QBUS5001 · Foundation In Data Analytics For Business
Regression Diagnostics & Inference
Module 11 asks whether a fitted line can be trusted. The four L.I.N.E. assumptions — Linearity, Independence of errors, Normality of errors, Equal variance — are checked through residual plots. You then do inference: a t-test on the slope (usually testing β₁ = 0), confidence and prediction intervals for Y, and a t-test on the correlation coefficient.
For time-series data, autocorrelation is diagnosed with the Durbin–Watson statistic (near 2 = none, below 2 = positive, above 2 = negative). The module closes with the classic pitfalls: extrapolation, confusing correlation with causation, and influential outliers.
What this chapter covers
- 01The four L.I.N.E. assumptions and residual-plot checks
- 02t-test on the slope: T = (b₁ − β₁)/s(b₁) ~ t(n−2)
- 03Confidence interval for the slope
- 04t-test on the correlation coefficient
- 05Confidence interval for mean Y at a given X
- 06Prediction interval for an individual Y
- 07Autocorrelation and the Durbin–Watson statistic
- 08Pitfalls: extrapolation, causation vs correlation, outliers
t-test on a regression slope
- 1 markHypotheses: H₀: β₁ = 0 versus H₁: β₁ ≠ 0 (the variable X has no linear effect on Y under H₀).
- 1 markDegrees of freedom: n − 2 = 22 − 2 = 20.
- 2 marksTest statistic: T = (b₁ − 0)/s(b₁) = 1.40/0.45 = 3.1111.
- 1 markCritical value: reject if |T| > t(0.025, 20) ≈ 2.086.

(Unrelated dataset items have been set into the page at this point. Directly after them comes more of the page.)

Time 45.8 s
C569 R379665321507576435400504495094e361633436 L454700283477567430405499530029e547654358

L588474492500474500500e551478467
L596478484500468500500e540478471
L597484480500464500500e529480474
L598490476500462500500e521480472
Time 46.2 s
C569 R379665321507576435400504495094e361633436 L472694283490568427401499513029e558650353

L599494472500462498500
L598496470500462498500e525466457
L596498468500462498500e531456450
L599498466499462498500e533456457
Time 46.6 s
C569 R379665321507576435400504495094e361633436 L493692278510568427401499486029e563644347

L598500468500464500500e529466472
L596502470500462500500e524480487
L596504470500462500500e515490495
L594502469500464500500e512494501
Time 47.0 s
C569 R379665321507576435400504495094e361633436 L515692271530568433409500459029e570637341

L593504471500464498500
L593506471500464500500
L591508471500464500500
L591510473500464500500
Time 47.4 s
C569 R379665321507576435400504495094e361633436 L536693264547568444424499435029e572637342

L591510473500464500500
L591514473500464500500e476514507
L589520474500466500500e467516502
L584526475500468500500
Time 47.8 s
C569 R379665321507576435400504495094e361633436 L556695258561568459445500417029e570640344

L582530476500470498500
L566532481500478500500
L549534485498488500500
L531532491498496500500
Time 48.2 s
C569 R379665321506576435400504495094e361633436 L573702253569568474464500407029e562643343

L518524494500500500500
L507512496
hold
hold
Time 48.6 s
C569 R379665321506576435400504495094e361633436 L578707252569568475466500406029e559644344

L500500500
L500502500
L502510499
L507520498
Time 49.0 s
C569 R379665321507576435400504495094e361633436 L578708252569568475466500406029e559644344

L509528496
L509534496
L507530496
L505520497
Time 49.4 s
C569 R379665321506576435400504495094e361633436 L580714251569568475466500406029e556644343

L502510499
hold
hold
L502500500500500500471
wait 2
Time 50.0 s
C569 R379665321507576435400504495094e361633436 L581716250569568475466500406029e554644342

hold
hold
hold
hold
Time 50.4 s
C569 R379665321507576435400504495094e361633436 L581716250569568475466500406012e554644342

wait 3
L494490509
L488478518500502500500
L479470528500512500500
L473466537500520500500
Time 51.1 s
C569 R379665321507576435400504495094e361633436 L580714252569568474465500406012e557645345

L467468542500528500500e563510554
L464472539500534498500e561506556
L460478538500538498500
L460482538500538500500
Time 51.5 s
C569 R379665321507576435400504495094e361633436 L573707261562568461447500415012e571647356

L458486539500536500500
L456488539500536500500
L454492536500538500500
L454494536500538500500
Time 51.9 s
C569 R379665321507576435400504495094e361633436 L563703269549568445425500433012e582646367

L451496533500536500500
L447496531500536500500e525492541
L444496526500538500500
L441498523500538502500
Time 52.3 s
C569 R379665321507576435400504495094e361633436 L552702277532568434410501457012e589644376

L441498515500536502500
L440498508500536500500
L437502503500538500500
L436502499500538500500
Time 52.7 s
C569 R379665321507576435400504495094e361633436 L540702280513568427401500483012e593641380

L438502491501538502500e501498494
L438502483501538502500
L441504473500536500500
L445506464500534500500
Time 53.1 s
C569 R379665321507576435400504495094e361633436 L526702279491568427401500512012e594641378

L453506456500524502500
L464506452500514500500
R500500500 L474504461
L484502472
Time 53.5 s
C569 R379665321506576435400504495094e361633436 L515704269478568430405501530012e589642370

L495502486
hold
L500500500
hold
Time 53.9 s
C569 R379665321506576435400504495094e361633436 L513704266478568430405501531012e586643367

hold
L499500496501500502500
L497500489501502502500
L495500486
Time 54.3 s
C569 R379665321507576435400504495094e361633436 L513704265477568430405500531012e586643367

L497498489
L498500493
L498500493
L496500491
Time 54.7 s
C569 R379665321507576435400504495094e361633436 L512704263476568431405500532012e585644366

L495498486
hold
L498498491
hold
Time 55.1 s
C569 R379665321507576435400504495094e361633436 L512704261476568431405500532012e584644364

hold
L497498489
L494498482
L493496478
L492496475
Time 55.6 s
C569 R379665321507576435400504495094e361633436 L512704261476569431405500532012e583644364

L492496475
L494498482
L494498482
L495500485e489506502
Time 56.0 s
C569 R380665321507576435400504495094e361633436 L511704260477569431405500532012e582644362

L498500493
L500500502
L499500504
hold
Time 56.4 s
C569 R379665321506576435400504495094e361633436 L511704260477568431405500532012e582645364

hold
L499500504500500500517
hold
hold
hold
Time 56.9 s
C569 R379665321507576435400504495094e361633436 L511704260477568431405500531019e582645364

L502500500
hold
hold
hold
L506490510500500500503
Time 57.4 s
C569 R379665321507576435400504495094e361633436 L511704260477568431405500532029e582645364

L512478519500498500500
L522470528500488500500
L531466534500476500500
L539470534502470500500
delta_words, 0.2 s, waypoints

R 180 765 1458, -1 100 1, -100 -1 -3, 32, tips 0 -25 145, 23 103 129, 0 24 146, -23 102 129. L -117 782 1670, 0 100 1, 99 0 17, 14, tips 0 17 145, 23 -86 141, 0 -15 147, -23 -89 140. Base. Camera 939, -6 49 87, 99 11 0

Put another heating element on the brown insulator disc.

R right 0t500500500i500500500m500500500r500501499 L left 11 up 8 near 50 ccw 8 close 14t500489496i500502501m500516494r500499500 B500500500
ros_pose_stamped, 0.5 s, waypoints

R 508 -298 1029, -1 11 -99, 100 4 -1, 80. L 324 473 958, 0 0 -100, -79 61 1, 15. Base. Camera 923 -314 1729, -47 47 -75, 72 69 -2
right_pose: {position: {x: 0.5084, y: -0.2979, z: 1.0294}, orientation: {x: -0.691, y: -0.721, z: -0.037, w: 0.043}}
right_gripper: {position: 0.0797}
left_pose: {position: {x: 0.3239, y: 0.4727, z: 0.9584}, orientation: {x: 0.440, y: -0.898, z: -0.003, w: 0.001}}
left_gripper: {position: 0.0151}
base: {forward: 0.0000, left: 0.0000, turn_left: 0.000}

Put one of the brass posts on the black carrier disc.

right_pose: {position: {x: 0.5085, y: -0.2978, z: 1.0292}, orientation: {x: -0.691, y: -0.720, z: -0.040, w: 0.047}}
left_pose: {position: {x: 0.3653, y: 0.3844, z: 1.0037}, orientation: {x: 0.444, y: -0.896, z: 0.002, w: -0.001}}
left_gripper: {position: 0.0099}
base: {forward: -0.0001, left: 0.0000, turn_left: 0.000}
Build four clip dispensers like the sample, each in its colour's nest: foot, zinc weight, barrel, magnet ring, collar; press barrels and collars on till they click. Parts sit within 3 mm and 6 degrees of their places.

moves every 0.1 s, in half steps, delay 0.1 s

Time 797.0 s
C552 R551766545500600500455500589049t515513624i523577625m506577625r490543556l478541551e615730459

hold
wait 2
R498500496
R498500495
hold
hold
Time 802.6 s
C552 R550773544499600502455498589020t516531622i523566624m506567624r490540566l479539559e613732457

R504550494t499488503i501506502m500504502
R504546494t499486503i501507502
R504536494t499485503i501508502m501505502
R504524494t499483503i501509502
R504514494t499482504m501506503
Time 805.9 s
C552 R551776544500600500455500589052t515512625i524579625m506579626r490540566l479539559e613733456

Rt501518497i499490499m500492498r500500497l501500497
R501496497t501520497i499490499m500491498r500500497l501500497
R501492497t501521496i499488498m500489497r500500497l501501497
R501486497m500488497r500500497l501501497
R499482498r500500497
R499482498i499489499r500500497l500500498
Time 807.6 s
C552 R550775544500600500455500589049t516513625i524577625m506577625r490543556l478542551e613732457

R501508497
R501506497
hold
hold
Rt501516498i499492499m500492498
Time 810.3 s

- 1 markDecision and conclusion: 3.1111 > 2.086, so reject H₀ — the slope is significantly different from zero, so X is a significant linear predictor of Y at the 5% level.
Key terms
- L.I.N.E. assumptions
- The four conditions for valid simple regression inference: Linearity, Independence of errors, Normality of errors, and Equal variance (homoscedasticity).
- Homoscedasticity
- The assumption that the error variance is constant across all values of X; its violation (a fan-shaped residual plot) is heteroscedasticity.
- Durbin–Watson statistic
- A diagnostic for autocorrelation of residuals lying in [0, 4]: near 2 indicates no autocorrelation, below 2 positive autocorrelation, above 2 negative.
- Prediction interval
- An interval for an individual future Y at a given X, wider than the confidence interval for the mean Y because it adds the irreducible scatter of single observations.
- Influential outlier
- An observation with an extreme X or large residual that disproportionately changes the fitted line; flagged in residual analysis as a pitfall.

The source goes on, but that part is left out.